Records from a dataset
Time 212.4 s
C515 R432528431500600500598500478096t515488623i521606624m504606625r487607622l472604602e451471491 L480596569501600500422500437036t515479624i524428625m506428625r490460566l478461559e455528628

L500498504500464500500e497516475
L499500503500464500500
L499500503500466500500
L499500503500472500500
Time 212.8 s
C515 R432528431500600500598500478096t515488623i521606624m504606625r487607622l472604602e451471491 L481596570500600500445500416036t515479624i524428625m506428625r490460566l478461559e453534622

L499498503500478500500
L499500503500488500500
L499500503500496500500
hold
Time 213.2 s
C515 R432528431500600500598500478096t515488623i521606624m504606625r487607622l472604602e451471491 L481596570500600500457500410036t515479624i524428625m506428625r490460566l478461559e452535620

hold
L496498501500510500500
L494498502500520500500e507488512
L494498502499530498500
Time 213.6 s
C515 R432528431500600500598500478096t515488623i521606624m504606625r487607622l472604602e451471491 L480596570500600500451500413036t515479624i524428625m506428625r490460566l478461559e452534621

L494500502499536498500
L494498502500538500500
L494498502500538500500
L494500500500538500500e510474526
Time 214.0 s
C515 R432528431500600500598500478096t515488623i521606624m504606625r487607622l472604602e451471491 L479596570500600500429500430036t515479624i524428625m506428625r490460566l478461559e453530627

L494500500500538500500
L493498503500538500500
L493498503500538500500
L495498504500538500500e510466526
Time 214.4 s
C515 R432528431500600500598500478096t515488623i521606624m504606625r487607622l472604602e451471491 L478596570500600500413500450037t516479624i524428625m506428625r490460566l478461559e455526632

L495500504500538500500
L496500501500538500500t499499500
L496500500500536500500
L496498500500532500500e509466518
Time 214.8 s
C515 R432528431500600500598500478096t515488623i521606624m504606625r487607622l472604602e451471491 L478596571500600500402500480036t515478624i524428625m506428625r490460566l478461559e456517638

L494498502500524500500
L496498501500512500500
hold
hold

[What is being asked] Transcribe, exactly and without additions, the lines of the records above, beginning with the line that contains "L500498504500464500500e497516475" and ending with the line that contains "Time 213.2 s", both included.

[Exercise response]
L500498504500464500500e497516475
L499500503500464500500
L499500503500466500500
L499500503500472500500
Time 212.8 s
C515 R432528431500600500598500478096t515488623i521606624m504606625r487607622l472604602e451471491 L481596570500600500445500416036t515479624i524428625m506428625r490460566l478461559e453534622

L499498503500478500500
L499500503500488500500
L499500503500496500500
hold
Time 213.2 s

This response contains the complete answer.